Within one thread, steady_clock::now() is guaranteed to return monotonically increasing values. How does this interact with memory ordering and reads observed by multiple threads?
atomic<int> arg{0};
steady_clock::time_point a, b, c, d;
int e;
thread t1([&](){
a = steady_clock::now();
arg.store(1, memory_order_release);
b = steady_clock::now();
});
thread t2([&](){
c = steady_clock::now();
e = arg.load(memory_order_acquire);
d = steady_clock::now();
});
t1.join();
t2.join()
assert(a <= b);
assert(c <= d);
Here's the important bit:
if (e) {
assert(a <= d);
} else {
assert(c <= b);
}
Can these assert ever fail? Or have I misunderstood something about acquire release memory order?
What follows is mostly an explanation and elaboration of my code example.
Thread t1 writes to the atomic arg. It also records the current time before and after the write in a and b respectively. steady_clock guarantees that a <= b.
Thread t2 reads from the atomic arg and saves the value read in e. It also records the current time before and after the read in c and d respectively. steady_clock guarantees that c <= d.
Both threads are then joined.

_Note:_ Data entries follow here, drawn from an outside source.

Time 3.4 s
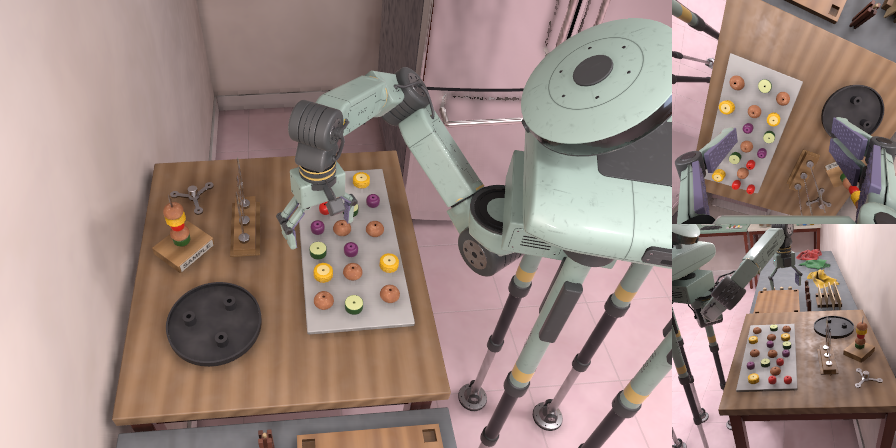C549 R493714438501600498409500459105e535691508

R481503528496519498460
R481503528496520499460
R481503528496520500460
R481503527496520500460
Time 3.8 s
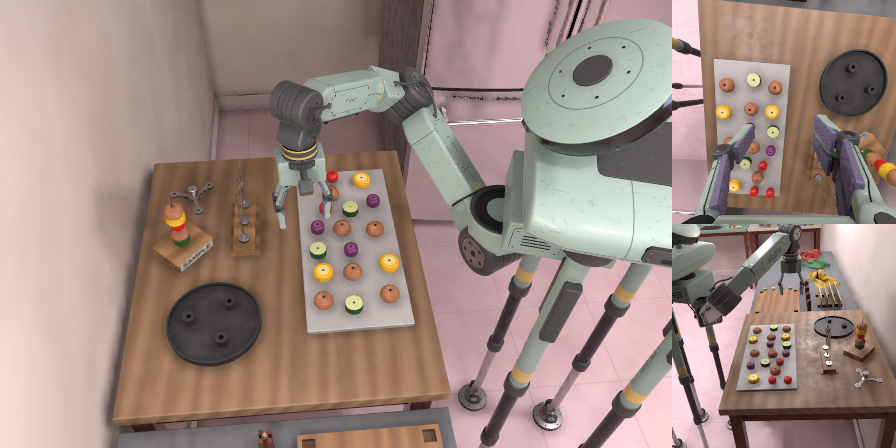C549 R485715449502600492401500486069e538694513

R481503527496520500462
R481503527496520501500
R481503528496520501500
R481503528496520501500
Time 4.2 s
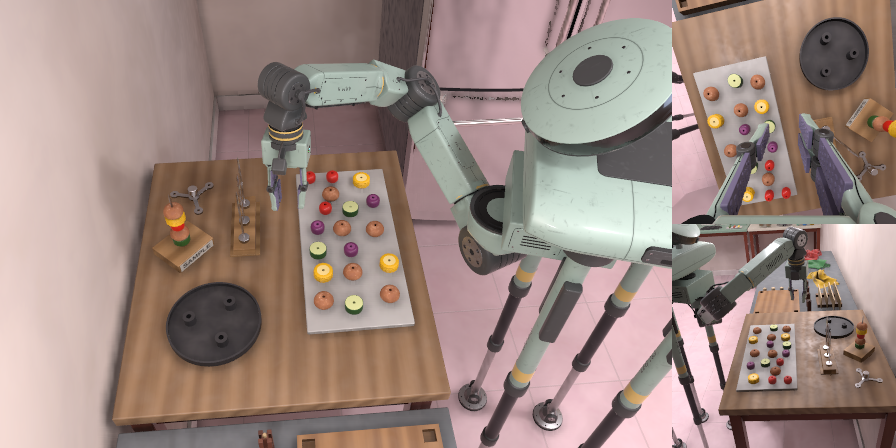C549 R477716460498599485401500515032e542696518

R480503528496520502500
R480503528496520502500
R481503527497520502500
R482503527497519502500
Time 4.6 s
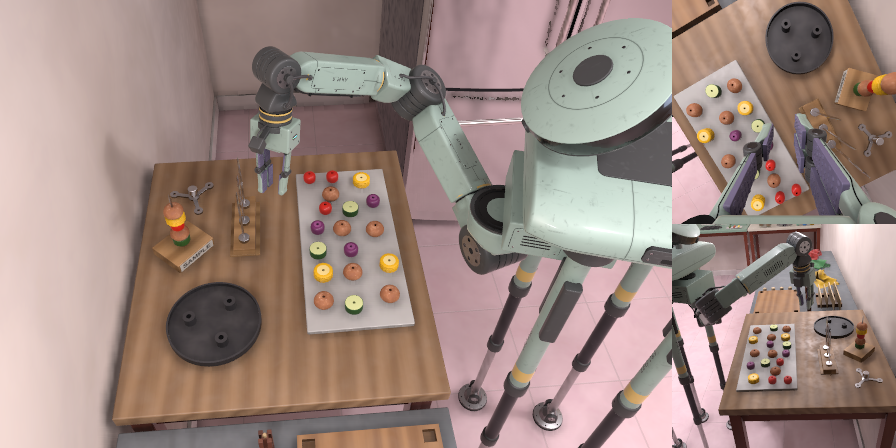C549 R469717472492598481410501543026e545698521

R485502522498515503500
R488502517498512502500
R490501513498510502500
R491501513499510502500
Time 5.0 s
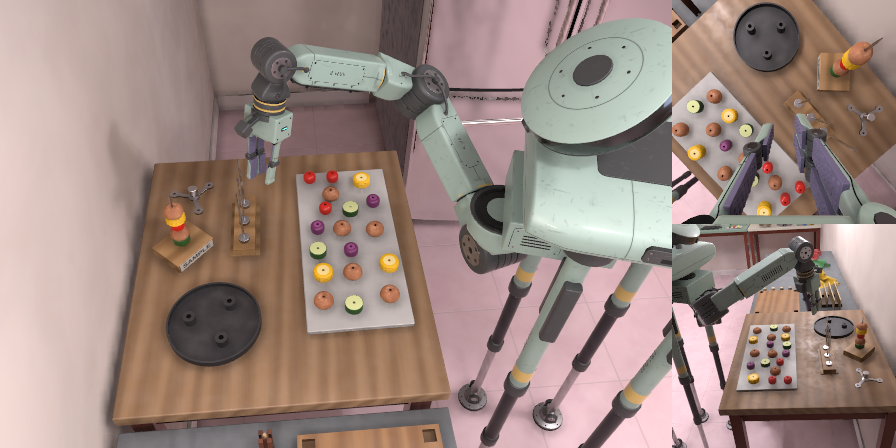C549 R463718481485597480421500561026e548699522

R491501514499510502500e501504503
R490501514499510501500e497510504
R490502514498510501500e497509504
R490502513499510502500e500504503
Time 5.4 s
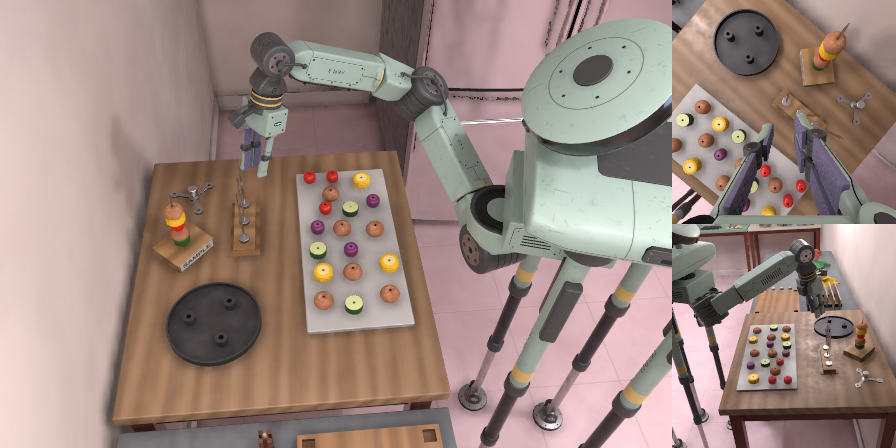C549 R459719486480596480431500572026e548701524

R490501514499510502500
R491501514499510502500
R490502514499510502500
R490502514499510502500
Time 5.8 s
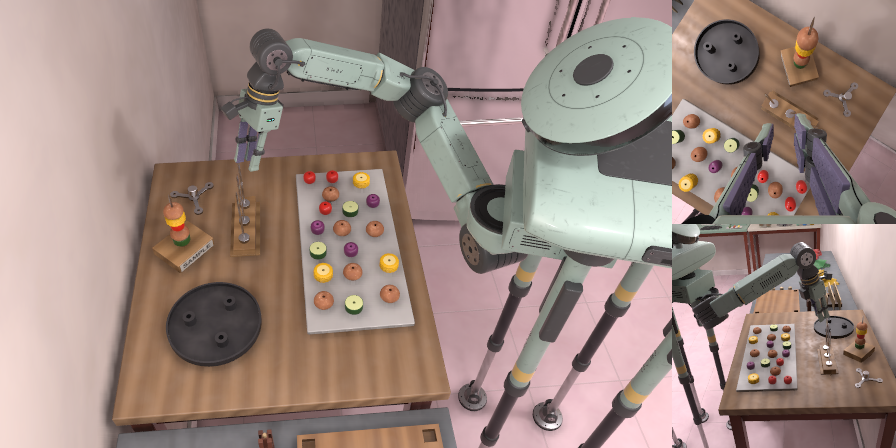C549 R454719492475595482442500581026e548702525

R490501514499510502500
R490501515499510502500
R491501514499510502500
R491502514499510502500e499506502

At this point e could be 0 or 1.
If e is 0, then t2 read the value before t1 wrote it. Does this also imply that c = now() in t2 happened before b = now() in t1?
If e is 1 then t1 wrote the value before t2 read it. Does this also imply that a = now() in t1 happened before d = now() in t2?

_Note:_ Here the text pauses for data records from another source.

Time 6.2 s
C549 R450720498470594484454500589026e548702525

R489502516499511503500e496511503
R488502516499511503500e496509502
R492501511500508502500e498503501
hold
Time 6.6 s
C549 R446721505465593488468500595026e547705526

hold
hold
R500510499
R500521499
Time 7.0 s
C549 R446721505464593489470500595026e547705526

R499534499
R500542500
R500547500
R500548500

Here are some existing questions that don't answer what I'm asking:
Is there any std::chrono thread safety guarantee even with multicore context?
I'm not asking whether now() is thread-safe. I know it is.
Is steady_clock monotonic across threads?
This one is much closer, but that example uses mutex. Can I make the same assumptions about memory orderings weaker than seq_cst?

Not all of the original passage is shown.